Bernice's married life was stormy by all accounts.  Mike became a raging alcoholic and was abusive at times.   Grandmother recalled several times Bernice showed up with black eyes which she attributed to running into door frames.  But it was very well known about Mike's drinking and his temper.  My father told me a story maybe 20 years ago, about how when Dad was a little kid, Mike was sent over to Indiana to pick him up  and bring him and another friend of Dad's back home to Paulding.  Mike stopped at every bar on the way home for a drink, leaving the boys out in the car.  As his stops increased, his driving grew so erratic that Dad and his friend crawled under the back seats to protect themselves in case of a wreck. I think that was the last time Mike was entrusted with that responsibility.

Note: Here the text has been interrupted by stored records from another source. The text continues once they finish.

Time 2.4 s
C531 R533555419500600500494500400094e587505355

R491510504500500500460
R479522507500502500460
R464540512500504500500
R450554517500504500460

But Mike had his good points too.  He was extremely generous with Bebe and his mother and his sisters and to many others.  Once he picked up a Hungarian family he found in the road.  They were destitute after arriving in the US after WW2.  He put them up in a 2 room house across from where he and Bernice lived and helped them get a start on life in the U.S.  Mike managed the hardware store in Payne, and eventually Bernice joined him and did the books, something she had learned to do while working in the office of her father's various businesses.  Mike died in 1949, probably a result of his alcoholism.  After his death, Bernice took over and ran the hardware store in Payne for a number of years, but eventually she sold it and moved to Paulding to care for her ailing parents and when they died, she stayed in their house on North Williams Street for almost another 30 years.   Though she had been married to Mike for over 25 years, I cannot recall seeing a single picture of him displayed among the many family photos that Aunt Bebe had on her walls and side tables in the Paulding home. 









3 comments:

Malia said...

what an engaging portrait of Aunt Bebe! thank you

Laura said...

Thanks for sharing this. A wonderful read.

Dr. Harl Delos said...

Thanks.

There are a lot of familiar names there - including W. H., the postmaster. I never knew him, and I'm not sure how I know the name. Maybe it used to be on the wall of the post office?

There's a magnificent piece of art on the west wall of the lobby of the Paulding post office that dates from the depression. If you get a chance, drop in to admire it.

I hadn't thought of that juke box in Charloe for a couple of decades. If anything, it was even lovelier than you describe it.